The facts of the case under review before me are very similar to Youngstown Hospital, in that the employer has laid off an employe (the grievant) and transferred aspects of her job (washing and cleaning ladders) to other personnel (the 403 welders). The critical difference between this case and Youngstown Hospital comes in the contractual language. In the hospital grievance, there was specific and explicitly language in the collective bargaining agreement preserving unit work for unit positions. The collective bargaining agreement before me has no such explicit provisions.

In Hennepin Paper Co., 83 LA 214 (Gallagher, 1984), the employer combined the duties of two positions, during an attempt to reduce costs, resulting in an employe bumping into a position with reduced wages. The union contended that the separate listings of the two positions in the wage rate made the positions distinct, and that the employer's failure to give the union proper notice of the incumbent's reassignment deprived the union of the opportunity to negotiate over the matter. The arbitrator denied the grievance, finding that there was no implied restriction on the employer's right to organize the work, and that neither the reassignment nor the wage rate would have been proper subjections of negotiation. "The authority of management to make changes such as that involved in this grievance is important to the survival of the enterprise," the arbitrator stated. "If inefficiency accumulates because of management's inability to organize the work of the business, the business may fail -- a loss not only to the owners of the business, but to those employed in it." 83 LA at 216-217.

The employer made a business decision that, to remain competitive, it needed to reduce its payroll. Because of the greater versatility of the 403 incumbents, the employer determined that it made sense to transfer the basic 406 duty of chipping and washing welds, and reduce the number of 406 incumbents. As the most junior 406 incumbent, the grievant was the person placed on layoff. Because the grievant was the only incumbent, the employer took the further step of actually eliminating the position.

This may or may not have been the right business decision. It may or may not have been the most compassionate decision. But it was not a decision which the collective bargaining agreement prevents.

Finally, the union alleges discrimination against the grievant on account of her gender, and asks that I measure the employer's actions in light of Title VII of the Civil Rights Act and something which the collective bargaining agreement refers to as "the principle of Equal Employment Opportunity." The gist of the union's charge seems to "that the Company acted in a discriminatory manner by putting the layoff in the job classification (403) where the only incumbent was a female, rather than in the classification (406) where a layoff would be borne by a male. The matter of the Company's attitude toward the grievant based on the time she spent smoking and in the bathroom also figures in the union's analysis.

Discrimination against an employe is intolerable. It is immoral and, if certain facts are established, illegal. It is also complex to litigate, and difficult to prove.

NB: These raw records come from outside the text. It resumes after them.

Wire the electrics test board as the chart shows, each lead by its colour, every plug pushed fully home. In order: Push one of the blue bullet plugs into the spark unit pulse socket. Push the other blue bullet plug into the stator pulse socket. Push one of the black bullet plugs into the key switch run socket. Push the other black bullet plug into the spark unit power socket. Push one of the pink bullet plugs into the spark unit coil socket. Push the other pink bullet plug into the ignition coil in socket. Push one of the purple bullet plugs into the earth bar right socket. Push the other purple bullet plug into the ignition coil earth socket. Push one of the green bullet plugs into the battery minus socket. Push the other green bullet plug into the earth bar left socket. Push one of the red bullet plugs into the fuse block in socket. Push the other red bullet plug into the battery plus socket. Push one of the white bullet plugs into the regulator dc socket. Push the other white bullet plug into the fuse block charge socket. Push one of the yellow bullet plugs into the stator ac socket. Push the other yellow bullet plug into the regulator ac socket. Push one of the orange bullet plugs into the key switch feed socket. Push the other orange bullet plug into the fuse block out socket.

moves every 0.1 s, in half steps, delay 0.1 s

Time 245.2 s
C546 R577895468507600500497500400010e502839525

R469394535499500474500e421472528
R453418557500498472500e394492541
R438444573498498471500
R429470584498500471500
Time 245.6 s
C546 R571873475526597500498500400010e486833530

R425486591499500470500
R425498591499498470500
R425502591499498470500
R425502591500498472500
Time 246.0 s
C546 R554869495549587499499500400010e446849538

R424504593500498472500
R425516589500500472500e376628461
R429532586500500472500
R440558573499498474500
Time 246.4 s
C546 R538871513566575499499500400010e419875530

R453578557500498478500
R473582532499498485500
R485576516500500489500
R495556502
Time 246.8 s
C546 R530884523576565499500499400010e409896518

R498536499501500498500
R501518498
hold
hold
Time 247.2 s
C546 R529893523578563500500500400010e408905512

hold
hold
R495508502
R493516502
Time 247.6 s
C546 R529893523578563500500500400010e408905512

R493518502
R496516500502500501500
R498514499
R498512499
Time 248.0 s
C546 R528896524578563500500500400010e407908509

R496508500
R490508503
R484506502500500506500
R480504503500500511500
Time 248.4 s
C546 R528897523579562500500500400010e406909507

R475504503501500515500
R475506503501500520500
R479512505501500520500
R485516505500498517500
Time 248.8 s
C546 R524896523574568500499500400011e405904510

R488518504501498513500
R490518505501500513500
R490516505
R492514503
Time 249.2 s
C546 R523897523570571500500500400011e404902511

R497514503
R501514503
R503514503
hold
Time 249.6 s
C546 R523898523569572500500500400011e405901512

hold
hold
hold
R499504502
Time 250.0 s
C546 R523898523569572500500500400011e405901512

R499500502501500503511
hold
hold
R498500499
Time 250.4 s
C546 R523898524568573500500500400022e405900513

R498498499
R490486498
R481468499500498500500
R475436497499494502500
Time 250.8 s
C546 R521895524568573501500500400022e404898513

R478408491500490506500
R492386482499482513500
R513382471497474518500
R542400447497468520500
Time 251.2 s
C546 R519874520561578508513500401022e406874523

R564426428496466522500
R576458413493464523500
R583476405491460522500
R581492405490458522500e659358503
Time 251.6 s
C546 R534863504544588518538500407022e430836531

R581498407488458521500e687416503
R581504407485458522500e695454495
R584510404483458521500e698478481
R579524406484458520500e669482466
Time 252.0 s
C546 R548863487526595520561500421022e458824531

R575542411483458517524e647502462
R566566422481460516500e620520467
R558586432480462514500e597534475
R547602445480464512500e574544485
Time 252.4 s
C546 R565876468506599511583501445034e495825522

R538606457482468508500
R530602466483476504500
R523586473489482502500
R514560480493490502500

The collective bargaining agreement refers to the "principle" of equal employment opportunity, without establishing an explicit litigation process or standard.

The record indicates the gender make-up of the classifications at issue, but is silent on the overall workforce. It is also silent on what steps, if any, the Company has taken, in recruitment, training, promotion, etc., of members of protected status categories. The record is also silent on how, if at all, paragraph 113.1 has been interpreted and applied in previous grievances, if any. On the basis of this record, I cannot find a violation of paragraph 113.1.

Accordingly, on the basis of the collective bargaining agreement, the record evidence and the argument of the parties, it is my

AWARD

1. That the grievance relating to the claimed violation of paragraph 43 is sustained. The employer is hereby directed to furnish to the Union a copy of all new and revised job write-ups within ten days of the date of this award.

2. That the grievance relating to the layoff of Nancy Berndt is denied.

Dated at Madison, Wisconsin, this 11th day of March, 1996.